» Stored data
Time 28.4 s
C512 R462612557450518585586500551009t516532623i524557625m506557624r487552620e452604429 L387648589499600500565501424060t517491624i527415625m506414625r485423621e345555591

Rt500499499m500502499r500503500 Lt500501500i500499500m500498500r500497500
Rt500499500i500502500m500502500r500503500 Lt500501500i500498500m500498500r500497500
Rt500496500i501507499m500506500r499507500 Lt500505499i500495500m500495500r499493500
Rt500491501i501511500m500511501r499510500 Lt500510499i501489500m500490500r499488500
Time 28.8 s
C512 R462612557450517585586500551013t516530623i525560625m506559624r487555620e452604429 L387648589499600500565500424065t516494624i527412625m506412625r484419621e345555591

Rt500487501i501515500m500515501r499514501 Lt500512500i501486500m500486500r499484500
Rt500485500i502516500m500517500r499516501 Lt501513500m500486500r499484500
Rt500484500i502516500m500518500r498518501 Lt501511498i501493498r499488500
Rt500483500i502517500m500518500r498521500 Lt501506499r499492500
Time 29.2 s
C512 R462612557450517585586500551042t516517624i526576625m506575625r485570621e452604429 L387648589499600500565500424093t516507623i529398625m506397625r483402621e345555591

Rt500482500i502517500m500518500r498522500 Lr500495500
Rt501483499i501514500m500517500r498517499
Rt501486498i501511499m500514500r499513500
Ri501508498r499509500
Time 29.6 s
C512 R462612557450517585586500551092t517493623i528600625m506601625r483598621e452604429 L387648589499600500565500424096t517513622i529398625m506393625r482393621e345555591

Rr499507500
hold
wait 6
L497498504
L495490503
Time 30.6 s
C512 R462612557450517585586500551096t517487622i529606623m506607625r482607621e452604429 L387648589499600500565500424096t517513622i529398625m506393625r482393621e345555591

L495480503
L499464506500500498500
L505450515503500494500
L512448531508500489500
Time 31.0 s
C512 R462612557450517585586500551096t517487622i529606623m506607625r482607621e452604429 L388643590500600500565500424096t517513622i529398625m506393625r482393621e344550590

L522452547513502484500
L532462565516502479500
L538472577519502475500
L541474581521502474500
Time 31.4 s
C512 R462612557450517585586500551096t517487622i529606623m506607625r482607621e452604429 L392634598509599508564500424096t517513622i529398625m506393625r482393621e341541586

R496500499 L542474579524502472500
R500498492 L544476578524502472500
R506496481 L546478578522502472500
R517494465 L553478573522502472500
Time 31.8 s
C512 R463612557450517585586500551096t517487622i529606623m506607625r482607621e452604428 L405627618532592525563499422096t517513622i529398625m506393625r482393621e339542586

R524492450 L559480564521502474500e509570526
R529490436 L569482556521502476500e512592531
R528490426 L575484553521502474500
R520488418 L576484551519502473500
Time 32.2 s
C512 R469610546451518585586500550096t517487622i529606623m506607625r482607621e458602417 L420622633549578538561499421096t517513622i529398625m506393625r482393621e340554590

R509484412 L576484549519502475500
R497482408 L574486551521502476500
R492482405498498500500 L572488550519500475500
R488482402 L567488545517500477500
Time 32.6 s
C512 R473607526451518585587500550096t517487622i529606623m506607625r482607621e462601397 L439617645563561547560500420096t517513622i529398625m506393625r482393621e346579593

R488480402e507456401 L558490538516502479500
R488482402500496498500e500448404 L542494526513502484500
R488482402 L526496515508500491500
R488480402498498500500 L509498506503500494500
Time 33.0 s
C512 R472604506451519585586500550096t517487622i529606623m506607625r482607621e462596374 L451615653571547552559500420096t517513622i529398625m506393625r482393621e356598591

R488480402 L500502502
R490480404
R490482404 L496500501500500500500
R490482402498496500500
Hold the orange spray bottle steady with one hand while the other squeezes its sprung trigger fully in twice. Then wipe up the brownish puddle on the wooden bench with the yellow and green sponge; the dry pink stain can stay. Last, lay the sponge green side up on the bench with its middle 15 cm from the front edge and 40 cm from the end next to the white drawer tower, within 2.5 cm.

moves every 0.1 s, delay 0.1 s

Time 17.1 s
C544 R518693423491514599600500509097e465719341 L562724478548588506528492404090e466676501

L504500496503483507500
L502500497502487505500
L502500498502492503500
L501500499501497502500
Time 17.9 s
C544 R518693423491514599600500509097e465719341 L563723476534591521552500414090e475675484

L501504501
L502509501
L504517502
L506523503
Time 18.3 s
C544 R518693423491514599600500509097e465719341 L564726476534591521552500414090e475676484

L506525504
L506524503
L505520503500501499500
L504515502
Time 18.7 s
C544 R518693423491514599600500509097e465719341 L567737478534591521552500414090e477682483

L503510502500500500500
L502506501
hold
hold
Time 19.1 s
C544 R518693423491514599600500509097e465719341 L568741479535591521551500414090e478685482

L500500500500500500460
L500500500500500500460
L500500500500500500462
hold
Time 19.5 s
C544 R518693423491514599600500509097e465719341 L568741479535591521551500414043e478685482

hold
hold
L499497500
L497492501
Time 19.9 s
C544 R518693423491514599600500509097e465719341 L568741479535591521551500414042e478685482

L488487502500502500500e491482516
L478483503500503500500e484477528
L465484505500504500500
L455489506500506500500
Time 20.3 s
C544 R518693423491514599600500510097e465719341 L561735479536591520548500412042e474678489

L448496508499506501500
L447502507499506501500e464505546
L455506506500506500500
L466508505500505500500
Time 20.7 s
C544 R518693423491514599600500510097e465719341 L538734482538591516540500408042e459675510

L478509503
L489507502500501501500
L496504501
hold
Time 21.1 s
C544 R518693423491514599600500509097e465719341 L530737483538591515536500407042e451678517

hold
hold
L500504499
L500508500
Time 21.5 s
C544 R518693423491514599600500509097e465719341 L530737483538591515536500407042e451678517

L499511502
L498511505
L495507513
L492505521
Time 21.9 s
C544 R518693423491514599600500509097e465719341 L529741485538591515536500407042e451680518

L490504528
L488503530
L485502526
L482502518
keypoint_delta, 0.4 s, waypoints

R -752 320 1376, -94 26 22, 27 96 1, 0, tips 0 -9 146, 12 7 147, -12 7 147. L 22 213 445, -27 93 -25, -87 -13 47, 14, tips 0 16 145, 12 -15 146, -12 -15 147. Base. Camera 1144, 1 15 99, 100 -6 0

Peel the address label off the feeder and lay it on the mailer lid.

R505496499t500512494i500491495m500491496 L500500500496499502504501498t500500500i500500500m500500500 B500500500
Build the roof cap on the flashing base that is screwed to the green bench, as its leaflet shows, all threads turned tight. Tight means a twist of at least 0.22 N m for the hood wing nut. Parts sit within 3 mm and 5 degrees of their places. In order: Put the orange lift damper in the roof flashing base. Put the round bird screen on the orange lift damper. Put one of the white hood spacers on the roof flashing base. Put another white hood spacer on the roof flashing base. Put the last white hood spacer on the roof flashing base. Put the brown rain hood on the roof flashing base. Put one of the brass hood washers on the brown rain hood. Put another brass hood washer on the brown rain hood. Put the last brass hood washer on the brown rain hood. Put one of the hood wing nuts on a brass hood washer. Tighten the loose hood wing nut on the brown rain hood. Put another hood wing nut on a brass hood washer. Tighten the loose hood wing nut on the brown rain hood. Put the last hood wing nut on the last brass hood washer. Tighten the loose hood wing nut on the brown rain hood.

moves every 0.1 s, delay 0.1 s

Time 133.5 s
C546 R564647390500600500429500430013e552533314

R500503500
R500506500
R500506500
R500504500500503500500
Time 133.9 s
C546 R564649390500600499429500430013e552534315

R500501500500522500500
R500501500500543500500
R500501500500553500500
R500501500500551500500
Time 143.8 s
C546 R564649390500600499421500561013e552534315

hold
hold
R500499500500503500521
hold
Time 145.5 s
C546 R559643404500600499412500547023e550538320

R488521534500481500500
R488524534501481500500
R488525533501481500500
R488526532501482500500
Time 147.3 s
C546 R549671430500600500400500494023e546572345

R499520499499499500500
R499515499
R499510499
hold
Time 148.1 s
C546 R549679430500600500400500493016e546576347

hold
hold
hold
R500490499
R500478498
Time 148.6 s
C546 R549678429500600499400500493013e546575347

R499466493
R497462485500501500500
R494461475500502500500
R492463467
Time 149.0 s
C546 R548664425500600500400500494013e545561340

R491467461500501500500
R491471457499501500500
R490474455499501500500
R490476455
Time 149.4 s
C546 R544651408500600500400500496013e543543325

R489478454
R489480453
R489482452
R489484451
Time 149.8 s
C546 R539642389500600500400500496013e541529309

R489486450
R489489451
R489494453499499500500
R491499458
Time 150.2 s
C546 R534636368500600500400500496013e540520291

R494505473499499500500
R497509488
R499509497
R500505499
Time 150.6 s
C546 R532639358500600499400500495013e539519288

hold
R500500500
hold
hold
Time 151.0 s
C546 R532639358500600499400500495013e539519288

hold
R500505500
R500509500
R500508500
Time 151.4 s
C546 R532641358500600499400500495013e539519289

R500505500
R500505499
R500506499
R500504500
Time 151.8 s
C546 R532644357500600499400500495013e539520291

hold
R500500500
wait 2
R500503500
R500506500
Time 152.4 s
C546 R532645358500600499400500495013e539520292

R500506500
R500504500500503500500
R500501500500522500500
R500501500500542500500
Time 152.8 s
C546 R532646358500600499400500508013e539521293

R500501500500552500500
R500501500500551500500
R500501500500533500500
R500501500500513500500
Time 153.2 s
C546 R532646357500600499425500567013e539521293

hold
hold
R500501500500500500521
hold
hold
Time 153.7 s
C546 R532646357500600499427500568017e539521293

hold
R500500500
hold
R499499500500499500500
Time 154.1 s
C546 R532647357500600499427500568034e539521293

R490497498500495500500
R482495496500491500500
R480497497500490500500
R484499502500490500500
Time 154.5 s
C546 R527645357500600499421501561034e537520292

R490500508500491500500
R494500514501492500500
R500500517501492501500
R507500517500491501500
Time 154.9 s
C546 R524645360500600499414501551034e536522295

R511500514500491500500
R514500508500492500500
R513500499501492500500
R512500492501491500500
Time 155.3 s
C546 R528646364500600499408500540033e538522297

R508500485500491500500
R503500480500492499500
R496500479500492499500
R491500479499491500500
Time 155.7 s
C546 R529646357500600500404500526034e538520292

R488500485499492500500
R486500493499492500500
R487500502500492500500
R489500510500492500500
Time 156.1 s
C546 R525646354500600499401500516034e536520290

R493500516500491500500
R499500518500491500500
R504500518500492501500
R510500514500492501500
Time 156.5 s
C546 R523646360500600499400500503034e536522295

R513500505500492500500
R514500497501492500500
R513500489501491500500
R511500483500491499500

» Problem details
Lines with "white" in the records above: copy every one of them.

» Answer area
Hold the orange spray bottle steady with one hand while the other squeezes its sprung trigger fully in twice. Then wipe up the brownish puddle on the wooden bench with the yellow and green sponge; the dry pink stain can stay. Last, lay the sponge green side up on the bench with its middle 15 cm from the front edge and 40 cm from the end next to the white drawer tower, within 2.5 cm.
Build the roof cap on the flashing base that is screwed to the green bench, as its leaflet shows, all threads turned tight. Tight means a twist of at least 0.22 N m for the hood wing nut. Parts sit within 3 mm and 5 degrees of their places. In order: Put the orange lift damper in the roof flashing base. Put the round bird screen on the orange lift damper. Put one of the white hood spacers on the roof flashing base. Put another white hood spacer on the roof flashing base. Put the last white hood spacer on the roof flashing base. Put the brown rain hood on the roof flashing base. Put one of the brass hood washers on the brown rain hood. Put another brass hood washer on the brown rain hood. Put the last brass hood washer on the brown rain hood. Put one of the hood wing nuts on a brass hood washer. Tighten the loose hood wing nut on the brown rain hood. Put another hood wing nut on a brass hood washer. Tighten the loose hood wing nut on the brown rain hood. Put the last hood wing nut on the last brass hood washer. Tighten the loose hood wing nut on the brown rain hood.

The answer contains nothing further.